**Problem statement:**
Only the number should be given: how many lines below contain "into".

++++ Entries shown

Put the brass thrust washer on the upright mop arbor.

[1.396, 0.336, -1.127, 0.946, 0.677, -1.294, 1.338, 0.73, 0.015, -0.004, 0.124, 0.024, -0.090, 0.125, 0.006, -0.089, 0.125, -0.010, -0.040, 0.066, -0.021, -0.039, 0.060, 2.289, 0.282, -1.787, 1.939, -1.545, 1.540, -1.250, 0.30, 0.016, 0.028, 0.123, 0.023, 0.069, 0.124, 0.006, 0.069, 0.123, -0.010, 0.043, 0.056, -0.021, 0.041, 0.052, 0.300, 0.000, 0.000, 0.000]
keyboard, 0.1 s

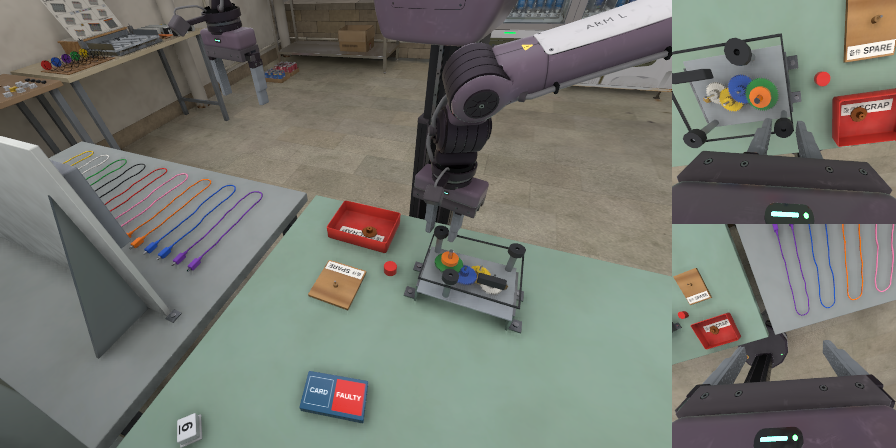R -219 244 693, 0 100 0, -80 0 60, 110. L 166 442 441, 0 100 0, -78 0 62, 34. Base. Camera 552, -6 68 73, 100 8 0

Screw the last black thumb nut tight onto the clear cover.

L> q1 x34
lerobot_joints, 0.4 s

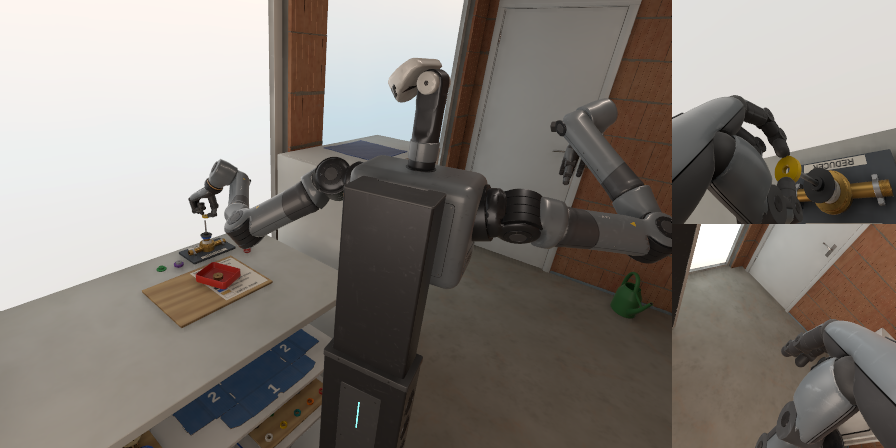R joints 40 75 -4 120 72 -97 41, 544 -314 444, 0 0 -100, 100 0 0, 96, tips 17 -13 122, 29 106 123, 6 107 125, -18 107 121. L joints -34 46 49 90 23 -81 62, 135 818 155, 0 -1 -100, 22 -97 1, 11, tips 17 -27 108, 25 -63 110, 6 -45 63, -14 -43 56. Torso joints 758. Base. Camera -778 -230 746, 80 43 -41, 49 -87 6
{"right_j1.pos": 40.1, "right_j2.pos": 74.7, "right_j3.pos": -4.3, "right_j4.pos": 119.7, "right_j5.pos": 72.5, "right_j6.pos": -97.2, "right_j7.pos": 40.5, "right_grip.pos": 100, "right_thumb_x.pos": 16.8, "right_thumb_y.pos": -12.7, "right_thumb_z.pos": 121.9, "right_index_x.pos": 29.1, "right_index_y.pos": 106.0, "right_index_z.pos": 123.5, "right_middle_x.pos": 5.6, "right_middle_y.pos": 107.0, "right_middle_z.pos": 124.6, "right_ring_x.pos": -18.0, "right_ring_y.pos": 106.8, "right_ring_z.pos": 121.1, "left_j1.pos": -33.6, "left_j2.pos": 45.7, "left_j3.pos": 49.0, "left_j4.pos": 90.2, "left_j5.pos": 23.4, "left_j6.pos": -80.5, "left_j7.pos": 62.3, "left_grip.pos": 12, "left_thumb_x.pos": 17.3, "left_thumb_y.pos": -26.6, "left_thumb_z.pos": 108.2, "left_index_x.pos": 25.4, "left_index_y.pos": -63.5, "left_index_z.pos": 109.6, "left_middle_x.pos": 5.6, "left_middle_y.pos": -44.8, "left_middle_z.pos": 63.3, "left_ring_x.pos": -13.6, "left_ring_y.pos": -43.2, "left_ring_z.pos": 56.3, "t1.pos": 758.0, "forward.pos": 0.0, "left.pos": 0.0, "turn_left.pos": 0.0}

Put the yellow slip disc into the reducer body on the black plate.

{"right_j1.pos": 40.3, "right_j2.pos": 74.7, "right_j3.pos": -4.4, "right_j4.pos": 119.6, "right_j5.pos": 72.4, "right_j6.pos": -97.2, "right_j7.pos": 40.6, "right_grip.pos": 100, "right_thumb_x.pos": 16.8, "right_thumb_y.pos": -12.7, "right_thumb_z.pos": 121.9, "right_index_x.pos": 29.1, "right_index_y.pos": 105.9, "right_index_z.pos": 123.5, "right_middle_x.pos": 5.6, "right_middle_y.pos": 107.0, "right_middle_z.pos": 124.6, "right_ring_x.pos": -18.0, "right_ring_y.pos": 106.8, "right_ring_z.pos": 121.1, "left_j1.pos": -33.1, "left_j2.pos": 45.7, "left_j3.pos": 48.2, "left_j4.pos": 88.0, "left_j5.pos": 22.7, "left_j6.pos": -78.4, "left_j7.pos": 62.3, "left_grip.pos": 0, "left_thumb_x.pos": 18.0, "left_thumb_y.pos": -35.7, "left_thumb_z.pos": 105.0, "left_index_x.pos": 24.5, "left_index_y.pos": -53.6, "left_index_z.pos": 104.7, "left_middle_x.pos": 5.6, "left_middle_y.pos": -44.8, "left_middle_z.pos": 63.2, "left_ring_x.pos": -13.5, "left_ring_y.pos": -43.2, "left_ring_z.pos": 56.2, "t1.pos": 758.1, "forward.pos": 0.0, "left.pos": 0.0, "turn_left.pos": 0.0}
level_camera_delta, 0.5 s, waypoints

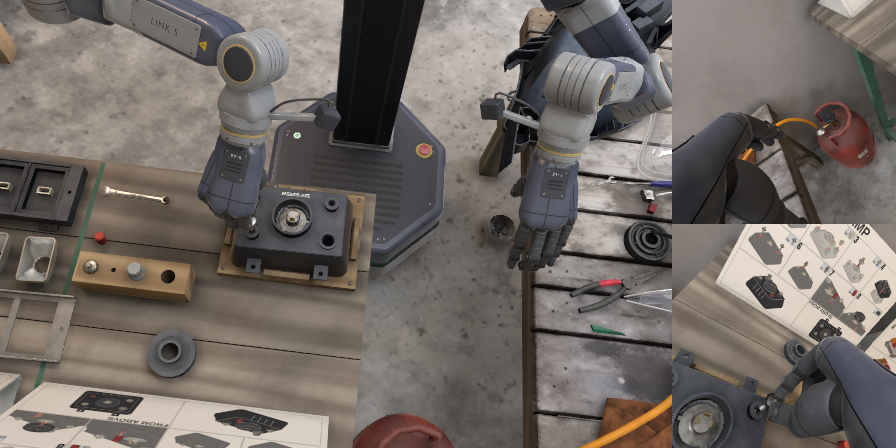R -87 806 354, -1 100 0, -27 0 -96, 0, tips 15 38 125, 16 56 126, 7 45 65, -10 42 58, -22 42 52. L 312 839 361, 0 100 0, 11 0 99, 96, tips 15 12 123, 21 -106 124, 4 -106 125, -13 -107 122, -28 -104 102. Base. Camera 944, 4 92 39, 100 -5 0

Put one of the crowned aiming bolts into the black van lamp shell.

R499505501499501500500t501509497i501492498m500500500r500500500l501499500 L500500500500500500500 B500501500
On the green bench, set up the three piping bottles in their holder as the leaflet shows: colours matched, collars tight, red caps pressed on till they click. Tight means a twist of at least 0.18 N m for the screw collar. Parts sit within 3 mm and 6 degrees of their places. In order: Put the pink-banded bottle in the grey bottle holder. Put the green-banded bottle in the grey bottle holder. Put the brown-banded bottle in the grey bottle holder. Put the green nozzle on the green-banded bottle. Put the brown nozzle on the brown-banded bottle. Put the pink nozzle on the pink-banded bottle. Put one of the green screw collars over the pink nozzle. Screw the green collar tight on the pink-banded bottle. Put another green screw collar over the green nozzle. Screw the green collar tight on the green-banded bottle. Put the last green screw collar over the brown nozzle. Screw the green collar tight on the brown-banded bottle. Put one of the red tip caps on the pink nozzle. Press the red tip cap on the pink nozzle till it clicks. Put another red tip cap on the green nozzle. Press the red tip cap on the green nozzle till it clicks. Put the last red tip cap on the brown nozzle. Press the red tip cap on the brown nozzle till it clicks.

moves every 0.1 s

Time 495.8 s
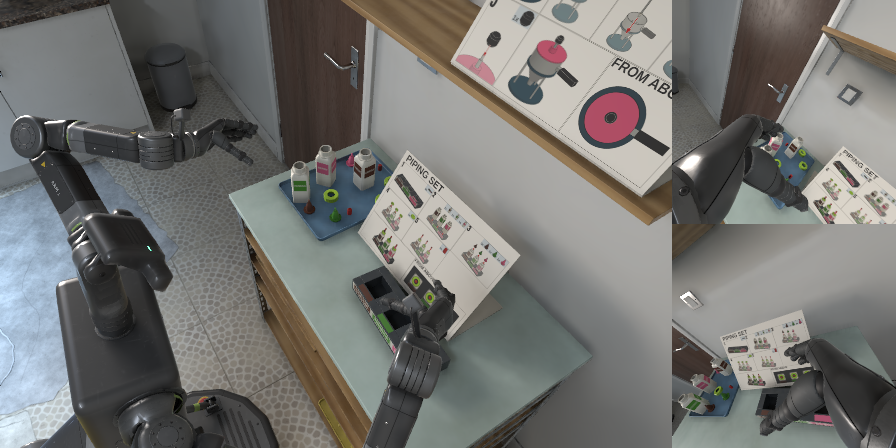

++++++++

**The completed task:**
2